Falando no Nono Congresso do Partido dos Trabalhadores da Coreia do Norte, que durou uma semana, em Pyongyang, Kim descreveu a Coreia do Sul como “o inimigo mais hostil” e disse que “a postura conciliatória que o atual governo da Coreia do Sul defende na superfície é desajeitadamente enganosa e grosseira”, disse a mídia estatal Agência Central de Notícias Coreana (KCNA).
Kim disse que a Coreia do Norte poderia “iniciar uma ação unilateral” se a Coreia do Sul se envolvesse em “comportamento repugnante” em relação ao seu país, rejeitando os esforços recentes de Seul para melhorar os laços.
“O colapso total da Coreia do Sul não pode ser descartado”, disse Kim, segundo a KCNA.
O líder norte-coreano Kim Jong Un fala durante o Nono Congresso do Partido dos Trabalhadores, no poder, em Pyongyang, em 23 de fevereiro de 2026. (Agência Central de Notícias da Coreia via REUTERS)
Durante o congresso, Kim delineou objetivos políticos de cinco anos centrados na expansão do arsenal nuclear da Coreia do Norte.
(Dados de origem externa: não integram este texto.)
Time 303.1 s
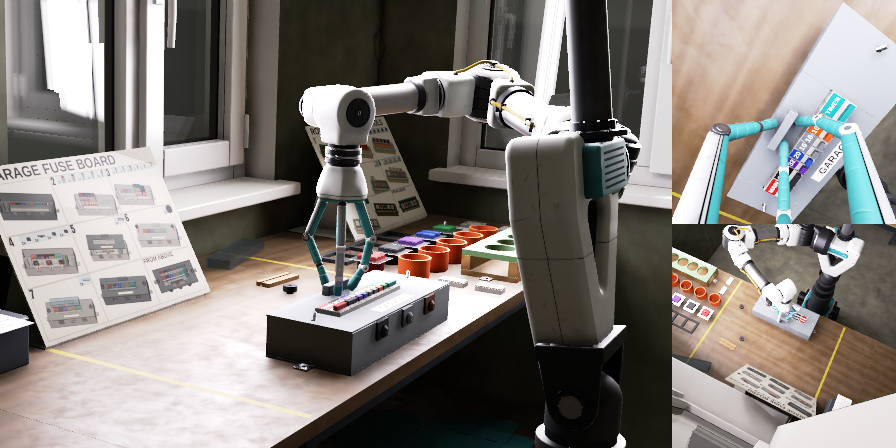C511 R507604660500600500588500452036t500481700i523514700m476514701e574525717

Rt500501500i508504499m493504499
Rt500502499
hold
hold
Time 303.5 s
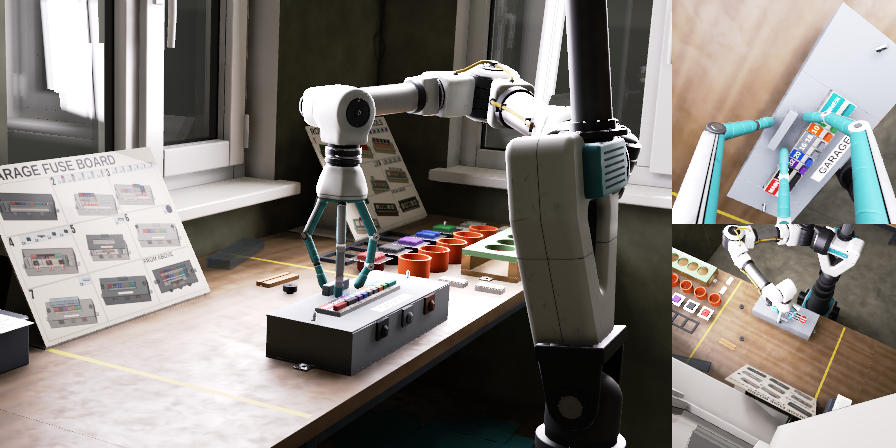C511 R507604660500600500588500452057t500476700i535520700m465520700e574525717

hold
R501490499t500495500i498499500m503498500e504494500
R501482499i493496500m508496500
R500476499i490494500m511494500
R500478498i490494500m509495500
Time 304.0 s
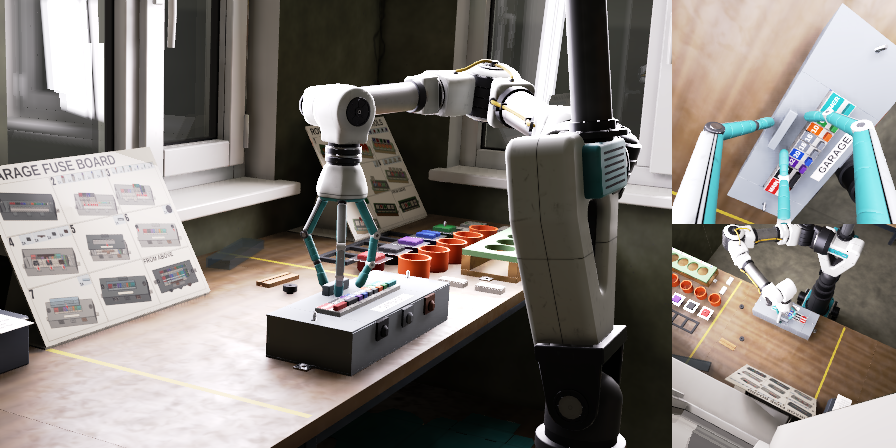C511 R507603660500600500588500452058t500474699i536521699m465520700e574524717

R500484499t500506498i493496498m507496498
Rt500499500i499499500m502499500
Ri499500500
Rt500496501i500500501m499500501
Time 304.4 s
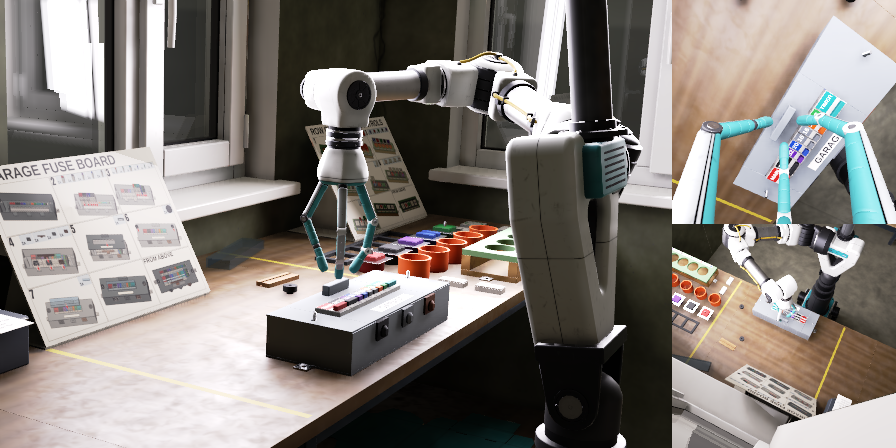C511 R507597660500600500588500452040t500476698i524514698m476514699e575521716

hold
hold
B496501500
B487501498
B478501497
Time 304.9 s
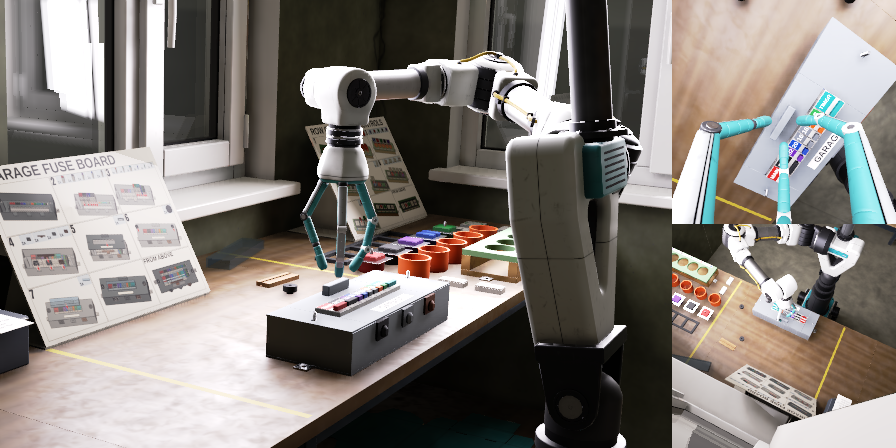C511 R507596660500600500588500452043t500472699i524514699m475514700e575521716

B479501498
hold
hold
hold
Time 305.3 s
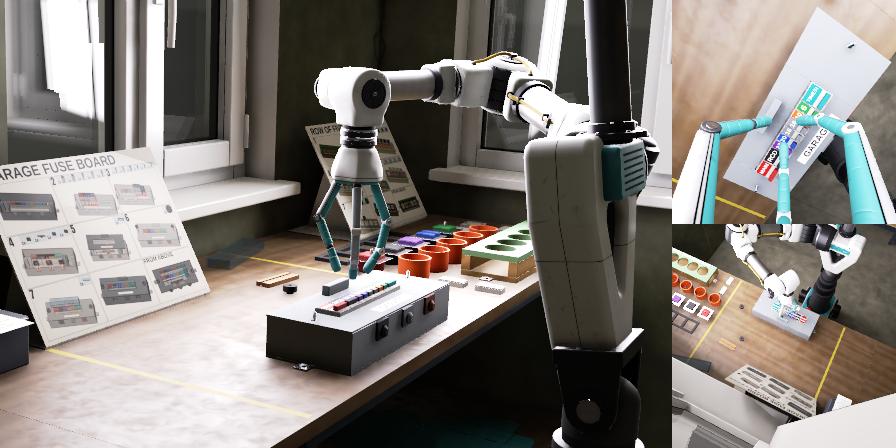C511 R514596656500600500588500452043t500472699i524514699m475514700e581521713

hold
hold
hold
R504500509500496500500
Acredita-se que o país tenha cerca de 50 ogivas e material físsil suficiente para produzir até 40, de acordo com uma estimativa do ano passado do Instituto Internacional de Pesquisa para a Paz de Estocolmo.
O líder norte-coreano disse que o “status internacional do país aumentou extraordinariamente”.
“É a firme determinação do nosso Partido expandir e fortalecer ainda mais a nossa energia nuclear nacional e utilizar plenamente o seu estatuto de Estado nuclear”, disse Kim, segundo a KCNA. “Vamos nos concentrar em projetos para aumentar o número de armas nucleares e expandir os canais operacionais nucleares”.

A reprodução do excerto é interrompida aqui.